Biden Prioritized Labor Unions in U.S. Steel Decision; Opinion Divided Within U.S. Government on Security Risks
16:35 JST, January 5, 2025
The proposed deal for Nippon Steel Corp. to purchase United States Steel Corp. has been blocked by U.S. President Joe Biden, after it was tossed about by U.S. politics for approximately a year.
Many experts believe that the president’s decision prioritized the wishes of labor unions, which are part of Democrats’ support base, rather than economic rationality. The failed large-scale reorganization of the Japan-U.S. steel industry could cast a dark shadow on the close alliance between the two countries and their investment strategies.
Does Biden want to take credit?
“U.S. Steel will remain a proud American company — one that’s American-owned, American-operated, by American union steelworkers — the best in the world,” Biden said in his statement issued on Friday. The president, who is from a middle-class family and calls himself “the most pro-union, pro-worker president in history,” clearly reflected his consideration for labor unions in the statement.
Biden was apparently thinking of United Steelworkers (USW) International President David McCall, who has consistently opposed the proposed acquisition. Backed by the voting power of about 850,000 union members, McCall has political influence in the U.S. Rust Belt, which is home to many working-class people.
Following their defeat in the presidential election in November, the Democrats and the Biden administration decided to block the planned deal to keep union members on their side in future elections.

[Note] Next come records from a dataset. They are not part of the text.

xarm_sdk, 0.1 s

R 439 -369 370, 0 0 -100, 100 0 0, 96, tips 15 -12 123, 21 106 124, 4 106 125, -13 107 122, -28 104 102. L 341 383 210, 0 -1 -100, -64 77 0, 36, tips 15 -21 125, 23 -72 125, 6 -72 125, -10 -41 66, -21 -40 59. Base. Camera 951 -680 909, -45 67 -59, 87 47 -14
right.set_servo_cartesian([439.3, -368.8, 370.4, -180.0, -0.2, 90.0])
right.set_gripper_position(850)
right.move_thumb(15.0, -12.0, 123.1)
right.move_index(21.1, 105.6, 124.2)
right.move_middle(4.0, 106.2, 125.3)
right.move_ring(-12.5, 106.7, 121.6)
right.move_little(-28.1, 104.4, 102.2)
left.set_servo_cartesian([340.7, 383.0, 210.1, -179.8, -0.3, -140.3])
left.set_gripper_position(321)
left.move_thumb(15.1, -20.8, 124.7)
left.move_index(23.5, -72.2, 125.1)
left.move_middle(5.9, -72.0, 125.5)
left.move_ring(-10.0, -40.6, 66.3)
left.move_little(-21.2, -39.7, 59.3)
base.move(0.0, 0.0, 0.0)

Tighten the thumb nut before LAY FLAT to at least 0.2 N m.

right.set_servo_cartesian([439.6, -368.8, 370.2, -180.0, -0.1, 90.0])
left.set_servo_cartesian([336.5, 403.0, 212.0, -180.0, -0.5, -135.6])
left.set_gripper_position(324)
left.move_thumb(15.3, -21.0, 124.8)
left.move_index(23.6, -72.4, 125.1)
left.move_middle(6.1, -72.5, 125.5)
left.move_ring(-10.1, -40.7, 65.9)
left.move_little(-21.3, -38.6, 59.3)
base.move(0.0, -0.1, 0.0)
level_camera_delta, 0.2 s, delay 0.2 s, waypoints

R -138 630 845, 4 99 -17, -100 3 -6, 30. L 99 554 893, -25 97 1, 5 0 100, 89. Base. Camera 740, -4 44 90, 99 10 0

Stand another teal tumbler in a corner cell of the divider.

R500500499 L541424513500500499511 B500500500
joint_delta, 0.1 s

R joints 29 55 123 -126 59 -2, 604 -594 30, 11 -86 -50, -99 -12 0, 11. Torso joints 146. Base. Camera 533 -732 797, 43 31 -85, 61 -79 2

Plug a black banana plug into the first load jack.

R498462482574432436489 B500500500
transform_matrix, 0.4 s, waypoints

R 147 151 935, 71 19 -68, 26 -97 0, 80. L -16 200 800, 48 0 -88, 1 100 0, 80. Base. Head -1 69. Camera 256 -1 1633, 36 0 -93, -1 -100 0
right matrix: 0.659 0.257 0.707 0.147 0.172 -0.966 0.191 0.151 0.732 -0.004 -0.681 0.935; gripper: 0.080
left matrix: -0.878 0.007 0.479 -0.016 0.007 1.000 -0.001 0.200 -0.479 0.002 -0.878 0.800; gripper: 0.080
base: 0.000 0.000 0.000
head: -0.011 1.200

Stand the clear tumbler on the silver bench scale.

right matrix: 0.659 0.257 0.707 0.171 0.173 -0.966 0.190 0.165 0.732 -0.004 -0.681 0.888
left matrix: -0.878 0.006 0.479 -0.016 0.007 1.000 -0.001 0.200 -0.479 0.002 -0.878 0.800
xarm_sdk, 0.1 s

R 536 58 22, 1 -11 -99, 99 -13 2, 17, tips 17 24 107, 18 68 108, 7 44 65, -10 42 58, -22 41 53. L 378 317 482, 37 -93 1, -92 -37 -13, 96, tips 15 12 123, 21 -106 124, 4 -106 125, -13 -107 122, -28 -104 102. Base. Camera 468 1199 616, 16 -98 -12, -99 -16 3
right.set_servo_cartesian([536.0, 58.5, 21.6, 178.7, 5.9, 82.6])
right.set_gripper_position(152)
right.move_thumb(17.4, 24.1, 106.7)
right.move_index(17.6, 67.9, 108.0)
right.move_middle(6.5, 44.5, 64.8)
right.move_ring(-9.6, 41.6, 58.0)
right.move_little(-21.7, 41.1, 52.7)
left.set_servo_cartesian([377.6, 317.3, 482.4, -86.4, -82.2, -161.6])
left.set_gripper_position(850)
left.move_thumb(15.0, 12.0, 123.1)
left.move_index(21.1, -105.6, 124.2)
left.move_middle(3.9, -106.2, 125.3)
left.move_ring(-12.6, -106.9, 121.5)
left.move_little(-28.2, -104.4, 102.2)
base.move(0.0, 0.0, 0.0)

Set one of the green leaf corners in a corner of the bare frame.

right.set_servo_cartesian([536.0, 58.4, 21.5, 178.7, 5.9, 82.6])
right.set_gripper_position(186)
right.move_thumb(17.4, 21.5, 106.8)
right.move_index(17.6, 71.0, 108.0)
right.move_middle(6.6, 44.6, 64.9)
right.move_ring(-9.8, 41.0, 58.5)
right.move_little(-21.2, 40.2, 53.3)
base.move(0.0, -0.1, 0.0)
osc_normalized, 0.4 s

And even if Biden were to allow the acquisition, President-elect Donald Trump, who will take office later this month, would undoubtedly reverse that decision. Biden is therefore believed to be seeking to prevent his political opponent from taking credit.
U.S. Steel is a symbolic presence that once supported the country as the world’s largest steelmaker. The acquisition deal, which could give U.S. citizens the impression that the company is being sold to a foreign country, involves huge political risks. Therefore, many analysts believe that the president had no other option.

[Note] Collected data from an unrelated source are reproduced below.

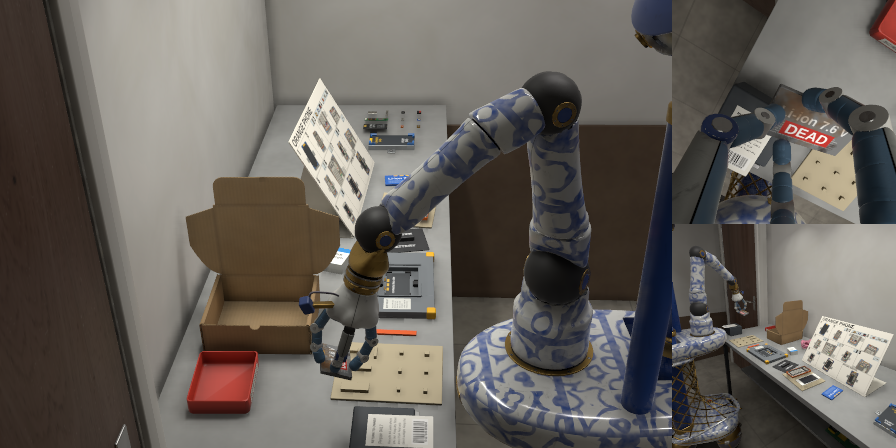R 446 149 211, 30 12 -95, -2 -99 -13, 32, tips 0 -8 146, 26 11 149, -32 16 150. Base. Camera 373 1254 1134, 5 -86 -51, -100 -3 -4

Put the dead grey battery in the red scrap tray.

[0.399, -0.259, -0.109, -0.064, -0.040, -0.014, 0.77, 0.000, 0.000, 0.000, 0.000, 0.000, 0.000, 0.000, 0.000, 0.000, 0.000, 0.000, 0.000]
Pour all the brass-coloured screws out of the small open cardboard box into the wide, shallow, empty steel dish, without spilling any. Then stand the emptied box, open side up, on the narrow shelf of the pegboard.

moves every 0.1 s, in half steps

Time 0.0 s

Opinion divided within U.S. govt
According to reports by U.S. and European media outlets, members of the Committee on Foreign Investment in the United States (CFIUS), which is tasked with reviewing acquisitions of U.S. businesses by foreign buyers for potential national security risks, were divided over the danger that U.S. steel-making capacity would decline after the takeover.

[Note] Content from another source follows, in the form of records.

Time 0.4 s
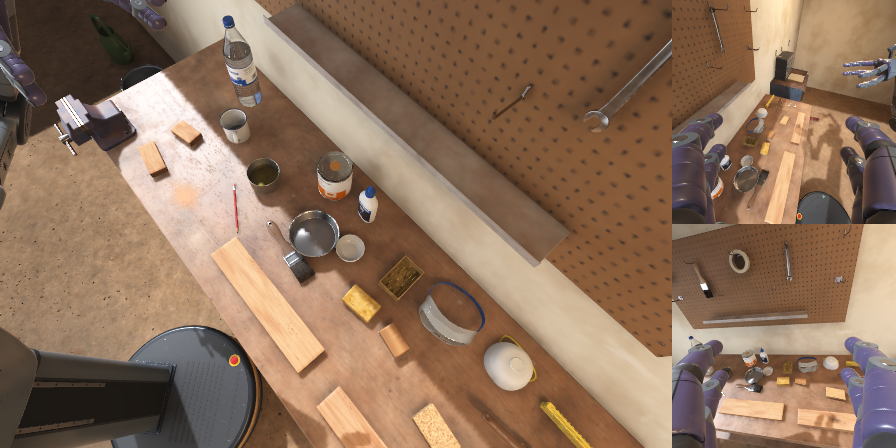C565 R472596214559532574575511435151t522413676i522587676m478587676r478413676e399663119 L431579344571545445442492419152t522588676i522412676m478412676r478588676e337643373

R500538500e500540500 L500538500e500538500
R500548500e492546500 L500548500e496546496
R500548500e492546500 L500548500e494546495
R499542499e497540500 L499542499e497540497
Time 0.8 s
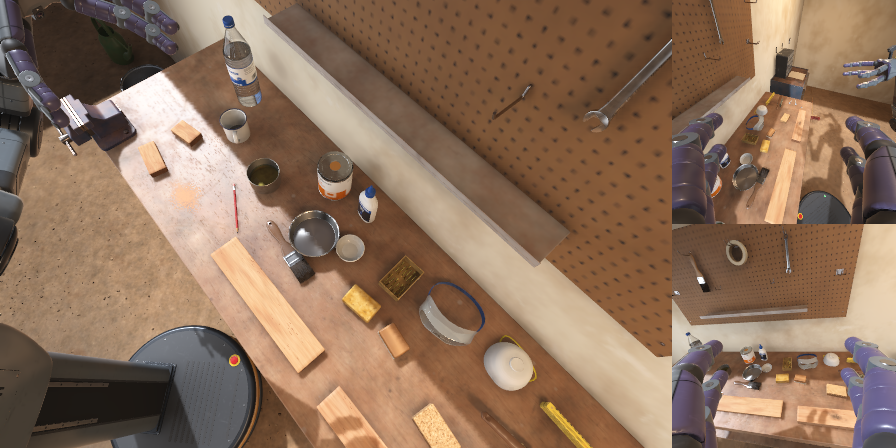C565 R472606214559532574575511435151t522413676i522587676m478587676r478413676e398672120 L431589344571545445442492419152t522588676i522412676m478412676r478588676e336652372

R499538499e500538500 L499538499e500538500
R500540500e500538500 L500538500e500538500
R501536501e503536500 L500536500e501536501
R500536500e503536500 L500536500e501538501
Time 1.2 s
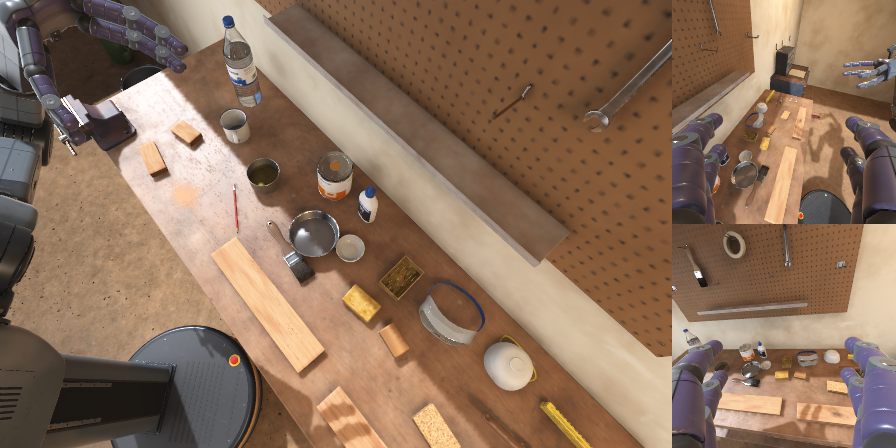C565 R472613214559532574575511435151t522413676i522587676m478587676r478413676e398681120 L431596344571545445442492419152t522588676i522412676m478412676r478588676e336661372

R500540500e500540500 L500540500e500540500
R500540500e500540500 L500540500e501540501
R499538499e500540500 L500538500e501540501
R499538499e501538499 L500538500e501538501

The U.S. Trade Representative argued that Nippon Steel might prioritize its production bases in India and reduce U.S. production in the future. In contrast, the Treasure, State and Defense departments reportedly concluded that the takeover would pose no risks.
William Chou of the Hudson Institute in the United States criticized how the review was performed. Chou said the concerns expressed by the committee were based on extremely weak grounds, adding that it was obvious that there were political directives and interference involved.
U.S. Steel likely to struggle to restructure
Nippon Steel pledged at the end of August to invest a total of $2.7 billion, or about ¥420 billion, and increasingly reached out to people concerned at local meetings. As a result, it managed to steadily win growing support from some USW members and heads of local governments.
Twenty people, including the heads of administrative districts where U.S. Steel has production and other facilities, sent a letter to President Biden on Dec. 23 seeking his approval for Nippon Steel’s acquisition plan. The letter said that they “overwhelmingly support the vision and commitments that Nippon Steel has introduced to ensure that their jobs are protected and that their local facilities stay open.”
But Biden did not change his mind. The stalled plan made it unlikely for Nippon Steel to invest in U.S. Steel, which will certainly make it even more difficult to restructure the company.
In the past eight cases in which U.S. presidents prohibited acquisition plans after CFIUS reviews, the buyers were Chinese companies in seven cases and a Singapore firm in one case. No acquisition proposals by businesses from U.S. allies had been blocked in the past.
The latest decision runs strongly counter to the philosophy of the Biden administration, which has emphasized strengthening supply networks with allied countries to reduce the United States’ dependence on China. This may affect not only the U.S. alliance with other countries but also the credibility of CFIUS reviews and the country’s reputation as a destination for foreign investment.